No que depender do conselho do Facebook, Mark Zuckerberg, fundador da rede social, pode ter seu poder limitado futuramente. Isso porque, na visão dos executivos, é uma boa ideia realizar essa ação caso o criador do site decida deixar a administração da empresa em algum momento. 

A proposta que foi enviada a U.S. Securities and Exchange Comission (SEC) na última quinta-feira (2) solicita a remoção do controle majoritário do voto de Zuckerberg. Para isso, o conselho pediu aos acionistas para votar em uma proposta que visa converter as ações de classe B do criador da rede social para papéis de classe A caso ele não ocupe mais uma posição de liderança. 

A ideia é fazer com que os poderes do futuro chefe do Facebook não sejam ilimitados

Com essa medida, a ideia é fazer com que os poderes do futuro chefe do Facebook não sejam ilimitados, e, dessa forma, garantir que o time não permaneça em “uma companhia controlada por seu fundador depois de deixarmos de ser uma empresa liderada pelo fundador”, menciona um documento feito pelo conselho. 

Vale mencionar que a proposta em questão será votada em uma assembleia geral do Facebook, que está agendada para acontecer em 20 de junho.

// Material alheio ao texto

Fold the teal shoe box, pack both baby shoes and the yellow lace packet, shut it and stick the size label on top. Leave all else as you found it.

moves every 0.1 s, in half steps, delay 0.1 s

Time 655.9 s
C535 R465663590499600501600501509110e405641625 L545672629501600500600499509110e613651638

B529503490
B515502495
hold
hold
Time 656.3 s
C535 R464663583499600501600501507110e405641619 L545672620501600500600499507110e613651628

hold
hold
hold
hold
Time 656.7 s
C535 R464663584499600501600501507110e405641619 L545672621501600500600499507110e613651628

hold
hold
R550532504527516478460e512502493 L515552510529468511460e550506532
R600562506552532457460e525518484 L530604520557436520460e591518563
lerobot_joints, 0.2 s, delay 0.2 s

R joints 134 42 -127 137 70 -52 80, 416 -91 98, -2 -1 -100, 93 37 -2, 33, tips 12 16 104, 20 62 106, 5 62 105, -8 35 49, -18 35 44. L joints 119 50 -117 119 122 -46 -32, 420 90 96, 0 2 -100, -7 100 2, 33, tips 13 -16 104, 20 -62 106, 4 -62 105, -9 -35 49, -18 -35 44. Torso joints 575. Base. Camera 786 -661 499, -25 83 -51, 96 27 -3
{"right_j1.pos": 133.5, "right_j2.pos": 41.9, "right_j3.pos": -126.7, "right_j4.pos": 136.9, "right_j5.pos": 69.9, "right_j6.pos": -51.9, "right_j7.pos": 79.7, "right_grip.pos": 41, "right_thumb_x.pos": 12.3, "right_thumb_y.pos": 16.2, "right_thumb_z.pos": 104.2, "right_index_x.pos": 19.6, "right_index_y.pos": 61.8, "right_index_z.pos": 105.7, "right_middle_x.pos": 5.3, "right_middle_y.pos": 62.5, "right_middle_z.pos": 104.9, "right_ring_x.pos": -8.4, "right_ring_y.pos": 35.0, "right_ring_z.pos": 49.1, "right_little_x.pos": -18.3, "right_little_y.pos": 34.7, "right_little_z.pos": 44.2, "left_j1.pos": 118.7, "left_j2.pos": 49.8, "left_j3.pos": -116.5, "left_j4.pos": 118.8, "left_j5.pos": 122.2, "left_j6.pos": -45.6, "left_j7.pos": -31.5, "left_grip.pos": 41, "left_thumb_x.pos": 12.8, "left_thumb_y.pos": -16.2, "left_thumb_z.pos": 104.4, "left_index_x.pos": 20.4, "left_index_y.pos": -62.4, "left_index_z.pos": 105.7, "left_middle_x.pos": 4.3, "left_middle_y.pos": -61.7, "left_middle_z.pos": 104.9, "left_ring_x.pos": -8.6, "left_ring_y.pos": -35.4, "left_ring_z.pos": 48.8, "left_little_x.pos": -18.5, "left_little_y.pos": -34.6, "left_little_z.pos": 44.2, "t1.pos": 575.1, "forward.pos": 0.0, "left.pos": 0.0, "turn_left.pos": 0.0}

Conselho precisa do apoio dos acionistas para levar adiante a ideia de diminuir os poderes de Mark Zuckerberg

Grandes poderes, grandes responsabilidades 

Caso esteja curioso para saber o tamanho do poder de Zuckerberg dentro do Facebook, foi informado que, até o dia 2 de junho, ele detinha cerca de quatro milhões de ações da classe A e aproximadamente 419 milhões da classe B. Esse conjunto representa mais ou menos 53,8% do poder de voto total e 14,8% da quantia final de interesses econômicos em circulação. 

Vale lembrar, em dezembro do ano passado o próprio fundador da rede social havia mencionado seu plano de doar 99% de suas ações para a Chan Zuckerberg Initiative, instituição criada pela esposa do executivo que tem como principal propósito realizar ações que visam ajudar na erradicação da pobreza.